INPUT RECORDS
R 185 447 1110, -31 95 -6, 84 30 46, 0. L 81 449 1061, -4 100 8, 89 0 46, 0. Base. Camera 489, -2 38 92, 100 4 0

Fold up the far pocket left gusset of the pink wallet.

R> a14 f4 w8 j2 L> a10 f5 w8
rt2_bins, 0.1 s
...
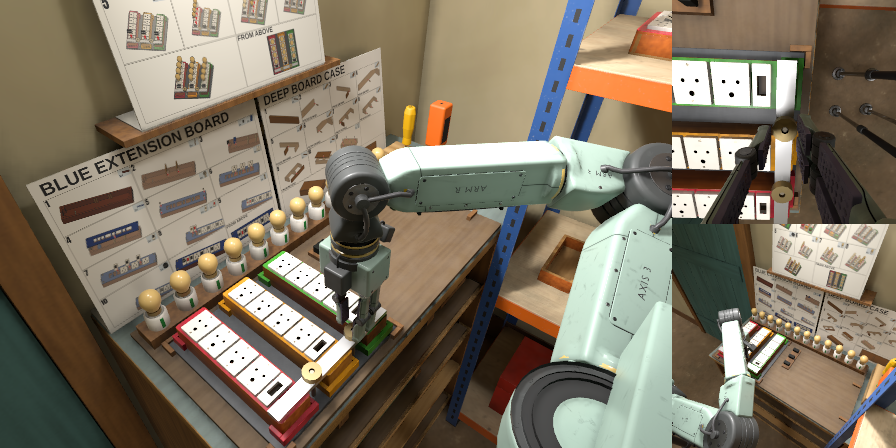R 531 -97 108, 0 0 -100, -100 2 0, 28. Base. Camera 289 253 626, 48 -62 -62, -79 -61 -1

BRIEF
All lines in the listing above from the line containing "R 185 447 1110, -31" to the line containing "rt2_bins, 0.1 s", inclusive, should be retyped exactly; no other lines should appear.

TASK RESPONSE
R 185 447 1110, -31 95 -6, 84 30 46, 0. L 81 449 1061, -4 100 8, 89 0 46, 0. Base. Camera 489, -2 38 92, 100 4 0

Fold up the far pocket left gusset of the pink wallet.

R> a14 f4 w8 j2 L> a10 f5 w8
rt2_bins, 0.1 s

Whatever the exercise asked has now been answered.